For any age, a fever lasting more than three days warrants a call if you haven’t already made one.
Signs That Need Immediate Attention
Beyond the number on the thermometer, certain symptoms alongside a fever call for urgent care: difficulty breathing, blue or gray-looking skin or lips, inability to wake up or unusual unresponsiveness, and pain or fussiness that keeps getting worse. Trouble swallowing, especially with drooling or spitting, also falls in this category. These signs matter regardless of the exact temperature reading.
Tips for Easier Readings
Taking a rectal temperature goes more smoothly when your baby is calm. Try right after a diaper change, when you already have access and your baby is used to being handled in that area.
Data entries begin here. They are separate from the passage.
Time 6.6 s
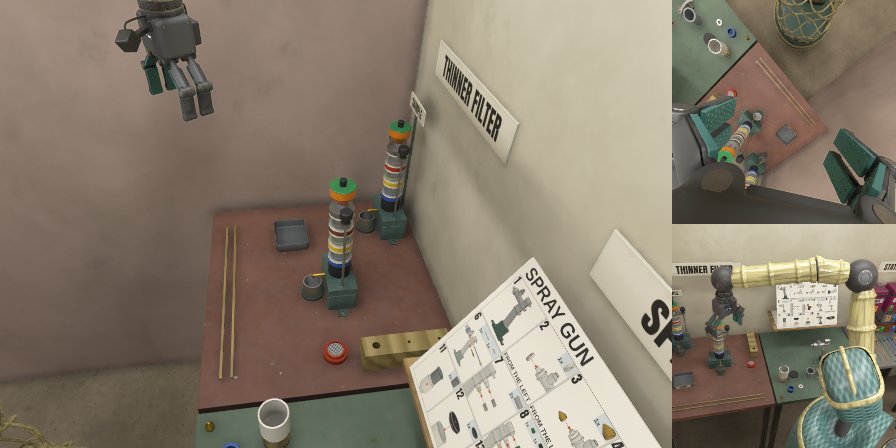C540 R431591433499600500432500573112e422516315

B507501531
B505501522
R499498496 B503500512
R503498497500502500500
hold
Have everything prepped before you start: thermometer on, lubricant applied, clean surface ready. The whole process from insertion to beep typically takes 10 to 20 seconds with a modern digital thermometer.
If your baby tenses up or you feel resistance when inserting the tip, stop. Gently reposition and try again, or wait a few minutes. Forcing the thermometer can cause discomfort or injury. A little patience and a light touch make all the difference.